2. A TFF chip according to claim 1, Each of the one or more diaphragm / valve complexes comprises one diaphragm pump and three individually controllable elastomer valves. TFF chip.

3. A TFF chip according to claim 2, One of the three individually controllable elastomer valves is the first supply source input valve. TFF chip.

4. A TFF chip according to claim 2, One of the three individually controllable elastomer valves is the second supply source input valve. TFF chip.

5. A TFF chip according to claim 2, One of the three individually controllable elastomer valves is a diaphragm output valve. TFF chip.

6. A TFF chip according to claim 1, The valve insert further comprises a third supply source input valve. TFF chip.

7. A TFF chip according to claim 1, The valve insert further comprises a first supply source return valve, When the first supply source return valve is closed, the back pressure on the flow over the concentrating or filtering membrane acts as a limiting point that promotes faster concentration. TFF chip.

8. A TFF chip according to claim 1, The valve insert further comprises a second supply source return valve, When the second supply source return valve is closed, the back pressure on the flow over the concentrating or filtering membrane acts as a limiting point that promotes faster concentration. TFF chip.

9. A TFF chip according to claim 1, The valve insert further comprises a low-capacity path input valve and a low-capacity path return valve. TFF chip.

10. A TFF chip according to claim 1, The valve insert further comprises a standard capacity path input valve and a standard path return valve. TFF chip.

11. A TFF chip according to claim 1, It also has a purge valve. TFF chip.

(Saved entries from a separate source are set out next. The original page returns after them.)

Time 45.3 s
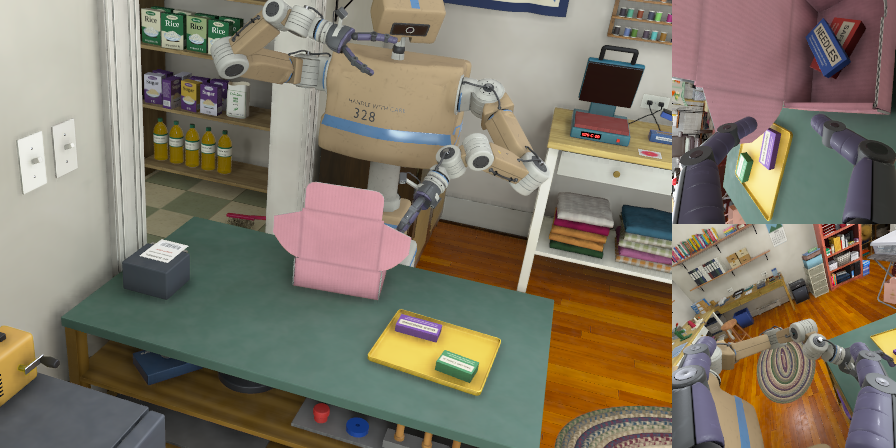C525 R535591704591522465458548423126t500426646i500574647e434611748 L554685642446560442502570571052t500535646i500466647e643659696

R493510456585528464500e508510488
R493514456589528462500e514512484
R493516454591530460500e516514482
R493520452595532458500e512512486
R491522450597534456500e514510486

12. A high-throughput automated multi-sample processing system, a. Base unit, b. Tangential flow filtration (TFF) tip, c. Automation subsystem, and d. Housing, equipped with The TFF chip is configured to operate together with the base unit. The aforementioned TFF chip is i. Chip substrate assembly, ii. Membrane assembly, iii. Integrated transfer tube, and, iv. Equipped with one or more diaphragm / valve complexes, The aforementioned chip substrate assembly defines a closed fluid channel, The aforementioned film assembly is I. Concentration membrane or filtration membrane, II. Low-volume pathways, and III. Equipped with a standard capacity path, The one or more diaphragm / valve complexes are interposed along the closed fluid passage, The automation subsystem is for engaging with the TFF chip, The housing defines the envelope of the system. system.

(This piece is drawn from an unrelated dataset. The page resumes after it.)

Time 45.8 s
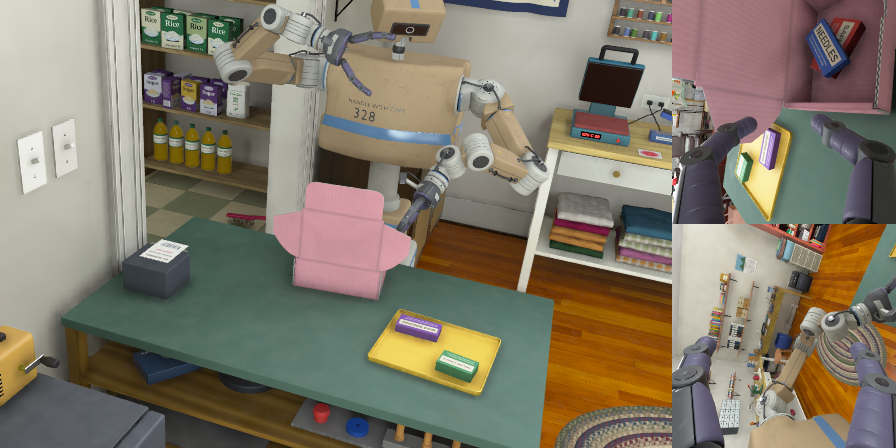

13. The system according to claim 12, Further equipped with chip racks in the automated bay for holding one or more chips, system.

14. The system according to claim 12, With additional tube racks in the automated bay, system.

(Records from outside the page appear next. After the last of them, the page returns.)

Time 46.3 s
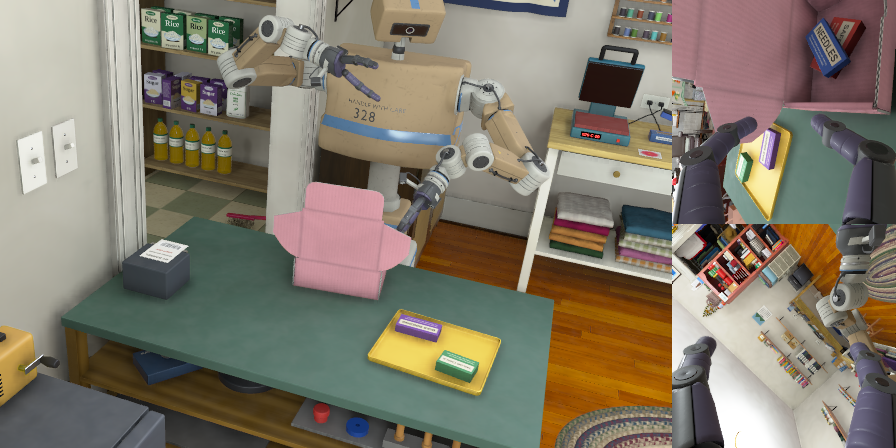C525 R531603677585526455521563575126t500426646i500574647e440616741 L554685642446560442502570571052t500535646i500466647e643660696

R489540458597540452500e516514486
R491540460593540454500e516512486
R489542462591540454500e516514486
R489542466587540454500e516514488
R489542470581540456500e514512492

15. The system according to claim 12, Further equipped with a cleaning subsystem in the automated bay, system.

16. The system according to claim 12, The automation subsystem comprises a gantry and a robotic gripper. system.

17. The system according to claim 16, The automation subsystem is configured to move above the envelope of the housing. system.

18. The system according to claim 17, The aforementioned gantry is a movable gantry. system.

19. The system according to claim 18, The movable gantry is configured to move left and right within the envelope of the housing, or to move up and down within the envelope of the housing. The movable gantry is configured such that the pivot point for the robot gripper moves up and down or left and right within the envelope of the housing. system.

20. The system according to claim 12, The base unit comprises a first tare subsystem and a second tare subsystem, The second tare subsystem is a more accurate tare subsystem compared to the first tare subsystem. system.